Feasibility of dose enhancement assessment: Preliminary results by means of Gd-infused polymer gel dosimeter and Monte Carlo study

Abstract

This work reports the experimental development of an integral Gd-infused dosimeter suitable for Gd dose enhancement assessment along with Monte Carlo simulations applied to determine the dose enhancement by radioactive and X-ray sources of interest in conventional and electronic brachytherapy. In this context, capability to elaborate a stable and reliable Gd-infused dosimeter was the first goal aimed at direct and accurate measurements of dose enhancement due to Gd presence. Dose-response was characterized for standard and Gd-infused PAGAT polymer gel dosimeters by means of optical transmission/absorbance.
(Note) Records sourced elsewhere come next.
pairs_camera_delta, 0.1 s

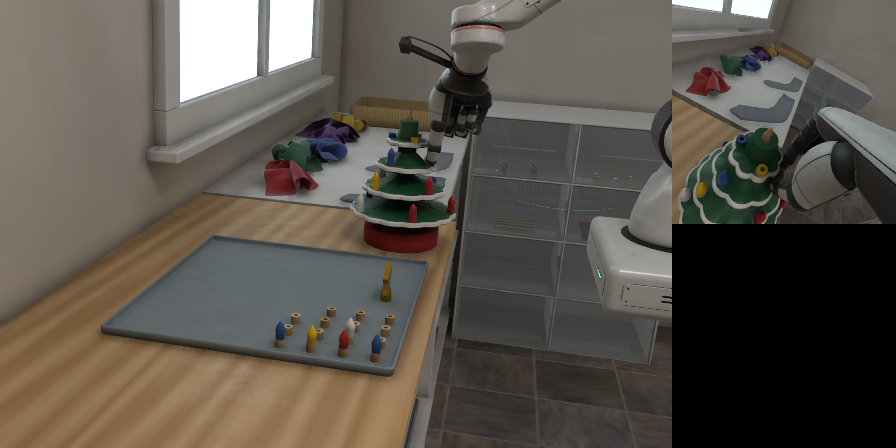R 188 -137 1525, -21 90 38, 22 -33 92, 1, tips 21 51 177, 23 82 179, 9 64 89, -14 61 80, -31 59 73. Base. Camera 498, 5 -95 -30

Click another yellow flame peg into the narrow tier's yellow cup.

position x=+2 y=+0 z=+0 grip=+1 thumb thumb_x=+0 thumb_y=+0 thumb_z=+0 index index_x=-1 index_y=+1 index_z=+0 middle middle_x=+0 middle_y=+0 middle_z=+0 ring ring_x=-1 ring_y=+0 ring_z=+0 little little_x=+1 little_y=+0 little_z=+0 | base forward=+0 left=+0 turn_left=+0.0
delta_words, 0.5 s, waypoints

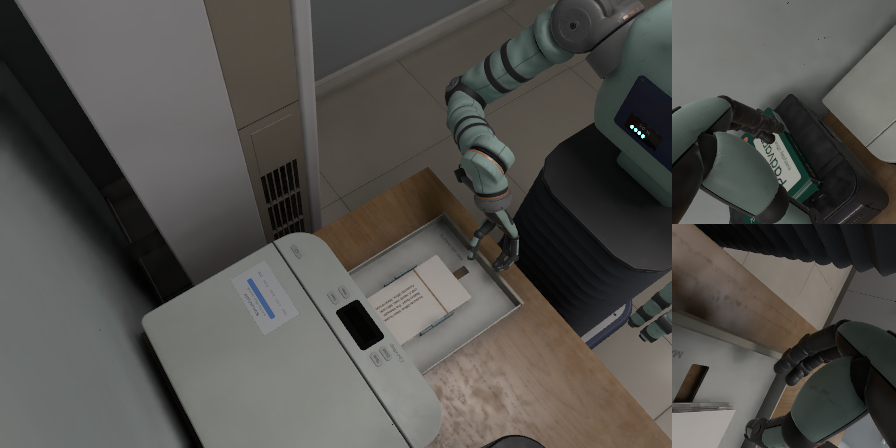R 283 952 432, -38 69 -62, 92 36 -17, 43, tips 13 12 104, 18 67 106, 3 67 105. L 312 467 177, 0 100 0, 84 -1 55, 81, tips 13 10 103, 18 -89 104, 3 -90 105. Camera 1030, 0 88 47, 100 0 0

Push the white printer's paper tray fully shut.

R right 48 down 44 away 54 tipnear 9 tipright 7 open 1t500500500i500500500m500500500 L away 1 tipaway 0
The developed Gd-infused PAGAT dosimeters demonstrated to be stable presenting similar dose-response as standard PAGAT within a linear trend up to 13 Gy along with good post-irradiation readout stability verified at 24 and 48 h. Additionally, dose enhancement was evaluated for Gd-infused PAGAT dosimeters by means of Monte Carlo (PENELOPE) simulations considering scenarios for isotopic and X-ray generator sources. The obtained results demonstrated the feasibility of obtaining a maximum enhancement around of (14 ± 1)% for 192 Ir source and an average enhancement of (70 ± 13)% for 241 Am. However, dose enhancement up to (267 ± 18)% may be achieved if suitable filtering is added to the 241 Am source. On the other hand, optimized X-ray spectra may attain dose enhancements up to (253 ± 22) %, which constitutes a promising future alternative for replacing radioactive sources by implementing electronic brachytherapy achieving high dose levels.